Com o passar do tempo, o avanço da doença pode resultar em uma série de sintomas, como visão turva, formigamentos nos pés e nas mãos, sede e fome em excesso. Para amenizar esses efeitos e manter a saúde em dia, é essencial seguir o tratamento médico indicado para cada caso.

Dr. Sergio Cortes: “Alguns alimentos podem ajudar a controlar os níveis de glicose no sangue, podendo auxiliar no tratamento da diabetes”

Isso realmente acontece pois existe um fator chamado Índice Glicêmico (IG) nos alimentos, indica o médico Sergio Cortes. Desse modo, quando um alimento possui um índice glicêmico baixo, ele ajuda a desacelerar a absorção de glicose pelo sangue e, consequentemente, a ir estabilizando a doença pouco a pouco. Em contrapartida, quando o índice é elevado, essa absorção é feita de forma mais rápida do que o desejado, o que acaba resultando em um aumento das taxas de glicose no sangue.

Alguns exemplos de alimentos com baixo índice glicêmico são aqueles integrais como feijão e lentilha, e também frutas como maçã, pera e manga. Já no caso contrário, as comidas com alto índice glicêmico são os carboidratos como o arroz e a batata, por exemplo.

Dr. Sergio Cortes: “A prática de exercícios físicos pode ajudar quem tem diabete”

Sim, é importante que os portadores de diabetes realizem atividades físicas, pois durante esses exercícios, o organismo humano utiliza a glicose como fonte de energia, em outras palavras, a atividade física acaba tendo um papel semelhante a insulina para quem tem a doença. Além disso, a prática regular de atividades físicas também proporciona outras vantagens como a perda de peso, que auxilia no controle da doença, e ainda uma diminuição dos níveis de estresse, outra questão que pode causar pioras no quadro de diabetes e merece a devida atenção.
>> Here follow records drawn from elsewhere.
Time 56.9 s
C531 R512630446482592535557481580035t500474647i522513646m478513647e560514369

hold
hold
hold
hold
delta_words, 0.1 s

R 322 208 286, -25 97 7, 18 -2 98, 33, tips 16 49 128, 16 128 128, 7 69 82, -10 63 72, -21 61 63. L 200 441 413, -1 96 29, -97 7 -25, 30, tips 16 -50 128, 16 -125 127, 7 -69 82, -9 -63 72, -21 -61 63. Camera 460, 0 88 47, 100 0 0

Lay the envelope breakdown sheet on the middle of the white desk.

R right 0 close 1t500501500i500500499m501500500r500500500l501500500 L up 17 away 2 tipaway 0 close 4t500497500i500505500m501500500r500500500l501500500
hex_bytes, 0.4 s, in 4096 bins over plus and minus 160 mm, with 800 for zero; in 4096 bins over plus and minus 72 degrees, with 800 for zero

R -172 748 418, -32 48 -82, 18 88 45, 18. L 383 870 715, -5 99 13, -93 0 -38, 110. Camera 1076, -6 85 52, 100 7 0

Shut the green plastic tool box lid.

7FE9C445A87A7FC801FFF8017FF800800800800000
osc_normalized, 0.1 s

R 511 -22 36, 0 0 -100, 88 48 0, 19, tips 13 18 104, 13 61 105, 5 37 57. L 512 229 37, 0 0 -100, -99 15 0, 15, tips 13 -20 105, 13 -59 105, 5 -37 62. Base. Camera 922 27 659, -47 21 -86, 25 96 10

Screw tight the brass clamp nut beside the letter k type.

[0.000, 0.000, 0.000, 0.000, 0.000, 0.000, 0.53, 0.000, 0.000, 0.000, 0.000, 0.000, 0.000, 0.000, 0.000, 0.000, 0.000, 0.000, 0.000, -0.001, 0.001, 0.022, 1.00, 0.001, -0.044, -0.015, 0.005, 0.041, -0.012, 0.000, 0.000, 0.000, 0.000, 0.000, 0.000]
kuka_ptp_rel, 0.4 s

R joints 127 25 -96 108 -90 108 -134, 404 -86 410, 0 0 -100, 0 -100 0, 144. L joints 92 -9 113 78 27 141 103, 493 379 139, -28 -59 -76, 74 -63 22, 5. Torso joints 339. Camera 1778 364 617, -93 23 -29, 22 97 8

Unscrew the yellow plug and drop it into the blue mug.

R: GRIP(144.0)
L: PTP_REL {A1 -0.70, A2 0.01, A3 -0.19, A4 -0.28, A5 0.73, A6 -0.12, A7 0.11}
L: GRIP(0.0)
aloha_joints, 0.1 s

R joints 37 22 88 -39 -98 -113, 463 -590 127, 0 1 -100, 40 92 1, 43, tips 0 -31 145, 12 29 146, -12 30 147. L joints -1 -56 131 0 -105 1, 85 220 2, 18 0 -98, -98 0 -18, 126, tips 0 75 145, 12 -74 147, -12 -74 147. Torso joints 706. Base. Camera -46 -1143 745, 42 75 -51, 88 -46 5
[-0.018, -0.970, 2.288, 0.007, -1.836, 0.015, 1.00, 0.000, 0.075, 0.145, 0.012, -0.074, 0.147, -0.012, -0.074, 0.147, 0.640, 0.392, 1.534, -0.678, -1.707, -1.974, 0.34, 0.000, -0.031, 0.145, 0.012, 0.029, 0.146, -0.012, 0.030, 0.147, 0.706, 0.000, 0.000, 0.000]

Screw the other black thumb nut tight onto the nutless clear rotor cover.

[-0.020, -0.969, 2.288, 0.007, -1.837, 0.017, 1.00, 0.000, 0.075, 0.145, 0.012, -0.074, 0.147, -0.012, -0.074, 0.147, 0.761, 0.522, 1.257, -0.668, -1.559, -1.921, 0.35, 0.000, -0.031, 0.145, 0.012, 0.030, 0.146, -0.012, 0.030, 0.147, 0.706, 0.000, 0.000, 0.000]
Todavia, de acordo com a opinião do especialista Sergio Cortes , os portadores da doença devem respeitar possíveis contra-indicações e fazer os exercícios de acordo com as orientações de um médico, pois caso o gasto calórico seja muito alto durante as atividades físicas, sem que haja uma reposição de nutrientes logo após o treino, isso pode acarretar em um quadro de hipoglicemia.

Dr. Sergio Cortes: “Existem casos onde a doença só aparece durante a gravidez”  

É verdade, são as chamadas diabetes gestacionais, que costumam afetar gestantes que já possuem tendência a doença, que estão acima do peso ou que possuem 35 anos ou mais. Nesses casos, ocorre um aumento gradual dos índices de açúcar no sangue das gestantes, que anteriormente a gravidez tinham taxas perfeitamente normais. Isso acontece pois o organismo recebe muitos hormônios durante a gestação, que podem acabar dificultando os mecanismos de ação da insulina no corpo. Todavia, segundo o médico Sergio Cortes , é possível controlar o quadro e evitar que novos problemas sejam acarretados pela diabetes gestacional. De qualquer forma, essa modalidade da doença é rara e na maioria dos casos, o pâncreas aumenta a produção de insulina de forma moderada, sem chegar a causar esse tipo de diabetes na gestante.